3-4 orta boy patates

Yarım kilo kadar pazı (ölçmedik göz kararı kullandık)

1 tane soğan

2 kaşık tereyağ

2 diş sarımsak

Patatesleri soyun ve haşlayın.

Haşlanan patatesi iyice ezin.

Pazıları yıkayıp ince ince doğrayın.

Pazılarıda haşlayıp süzdürdükten sonra avucunuza alıp sıkarak iyice suyunun çıkmasını sağlayın.

Ayrı bir tencerede tereyağını eritin ve soğanı kavurun.

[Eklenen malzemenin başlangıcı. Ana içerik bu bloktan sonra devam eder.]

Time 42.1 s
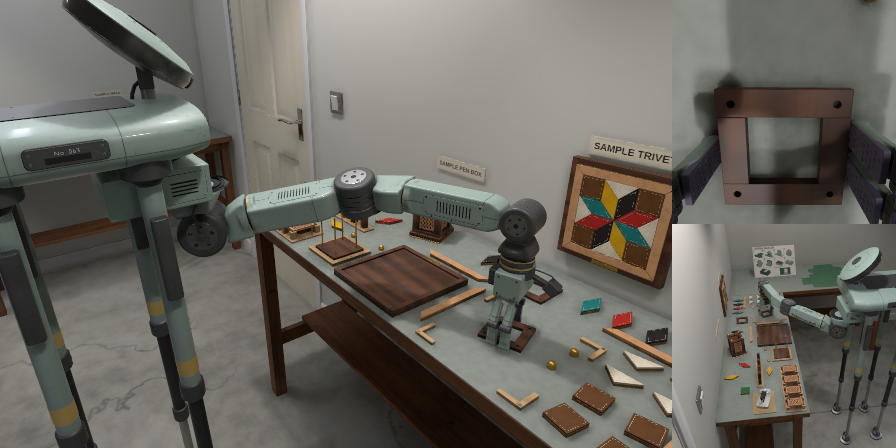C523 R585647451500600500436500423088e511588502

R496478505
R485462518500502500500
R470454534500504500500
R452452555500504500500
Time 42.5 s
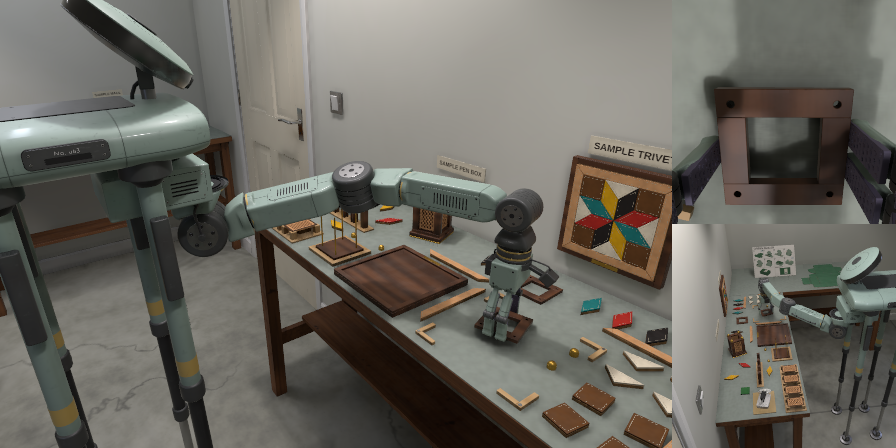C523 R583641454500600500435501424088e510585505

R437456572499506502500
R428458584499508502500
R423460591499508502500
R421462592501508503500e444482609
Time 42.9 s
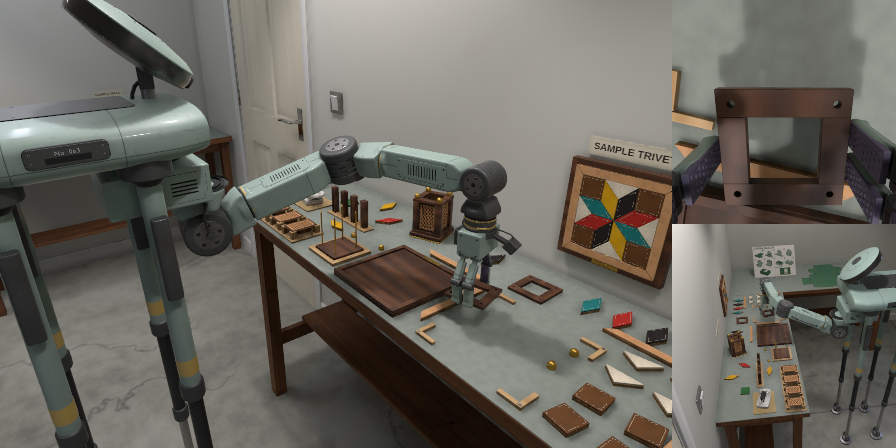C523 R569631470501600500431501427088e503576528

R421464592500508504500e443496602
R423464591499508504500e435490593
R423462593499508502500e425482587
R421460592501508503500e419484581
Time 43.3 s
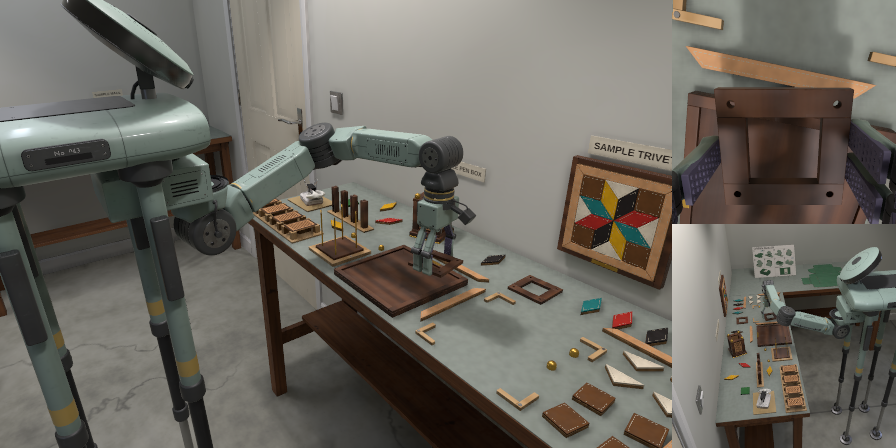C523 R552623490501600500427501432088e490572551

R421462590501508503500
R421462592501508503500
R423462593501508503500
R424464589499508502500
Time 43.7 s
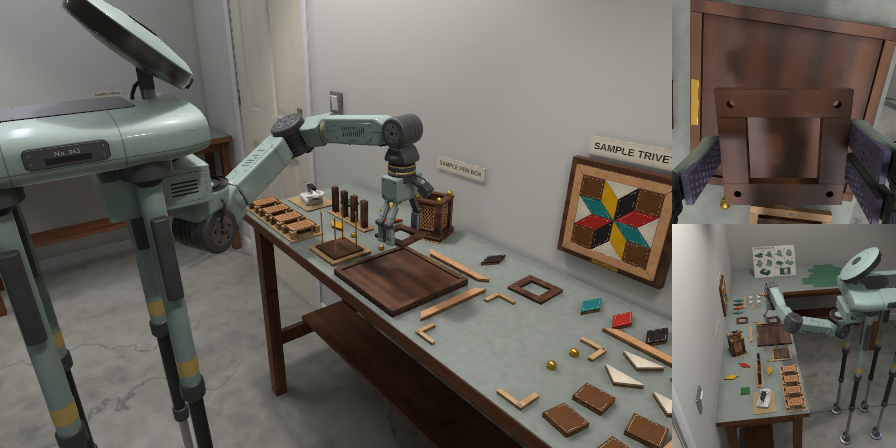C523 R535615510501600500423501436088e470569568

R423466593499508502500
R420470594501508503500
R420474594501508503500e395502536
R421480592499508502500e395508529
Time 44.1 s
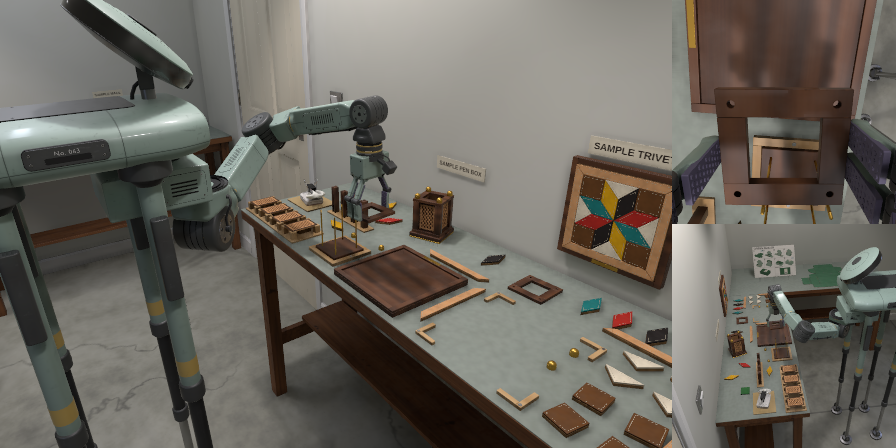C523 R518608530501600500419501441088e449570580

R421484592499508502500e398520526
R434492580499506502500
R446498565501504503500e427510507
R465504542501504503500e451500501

İçine ezilmiş patatesleri ve sıkılmış pazıyı ekleyip iyice karıştırın.

Sarımsak ilave edin.

2-3 dakika ateşte çevirin.

Pazı kavumamız servise hazır.(isteyen içine patates koymayabilir)

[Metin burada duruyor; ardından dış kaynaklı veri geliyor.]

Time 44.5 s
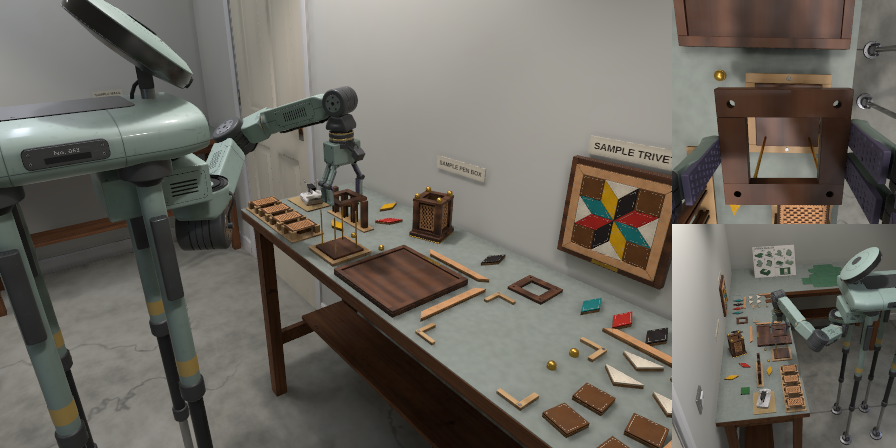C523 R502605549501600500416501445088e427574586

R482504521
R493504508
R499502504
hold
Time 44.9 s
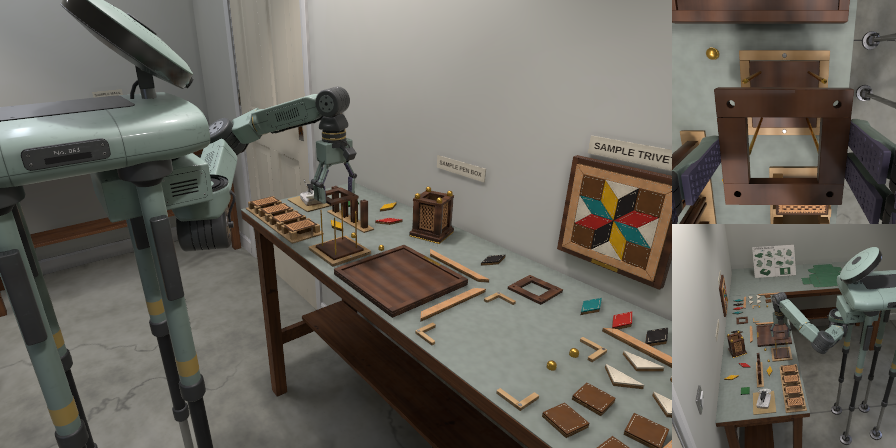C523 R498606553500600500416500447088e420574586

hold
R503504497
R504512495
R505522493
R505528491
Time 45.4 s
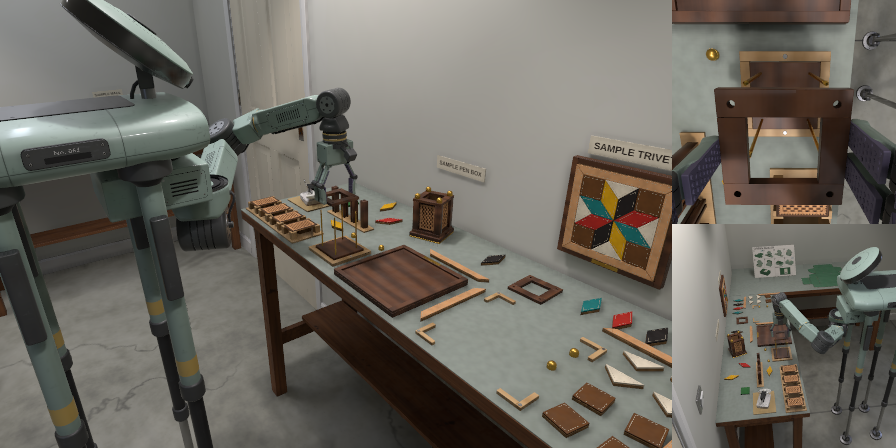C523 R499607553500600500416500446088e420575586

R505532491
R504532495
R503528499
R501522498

Tarifi iler ki zamanlarda gelecekler.

Kara Lahana Yemeği

Mısır Ekmeği

Turşu Kavurması

Kazkaldıran


11 Ekim 2007 Perşembe

BAYRAM GELDİ HOŞ GELDİ....

ÖZLEDİYSEN GİT BUL
KIRDIYSAN AF DİLE
KIRILDIYSAN AFFET
SEVİYORSAN SÖYLE
ÇÜNKÜ;
BU GÜN BAYRAM...

10 Ekim 2007 Çarşamba

ELMALI PASTA


Geçenlerde hem annemlere hem kendime yaptığımız süper bir pasta bu.Aslında kek gibi ama o kadar kuru değil.Kısacası çok ama çok güzel oluyor.Bizim şimdiden vazgeçilmez listemize girdi.
Orjinal adı Yağsız Elmalı Pasta.Sevgili arkadaşım thesuur dan.Tarifi bire bir uyguladık.Tek fark anneme yaptığımızı çiçek kalıpta bize yaptığımızı kelepçeli kalıpta yaptık.Kelepçeli kalıpta daha güzel pişti.
Tarif için lütfen burayı tıklayın.
Ayrıca bu güzel tarif için şimdi ailesi ile hasret gidermekte olan arkadaşımıza çokkk teşekkür ediyoruz.
Yarın Arife günü.Herkes yoğundur eminiz.Bizde öğlene kadar çalışıp işlerimizi yetiştirmeye çalışacağız.Herkese ve bize kolay gelsin.


9 Ekim 2007 Salı

İFTAR DAVETİ MENÜSÜ

Ramazan dolayısıyla başlayan iftar münüsü sobesi oyununda kendi kendimize sobeledik.Sizlerle bir davet sofrası paylaşalım dedik.
Soframızın genel görünüşünde bir tuhaflık sezebilirsiniz.Çünkü bardakları koymadan fotoğraf çekmişiz.Oruç ve telaş birleşince normal tabii.


Menümüz ...
Mercimek Çorbası


İslim Kebabı

Garnitürlü Pilav



Kara Lahana Sarması

Patates Çanaklarında Havuç,Kabak Salatası

Çikolatalı,Negrolu Kazandibi Şöleni (biz uydurduk)

Umarız herkesin Ramazanı hayırlı geçmiştir.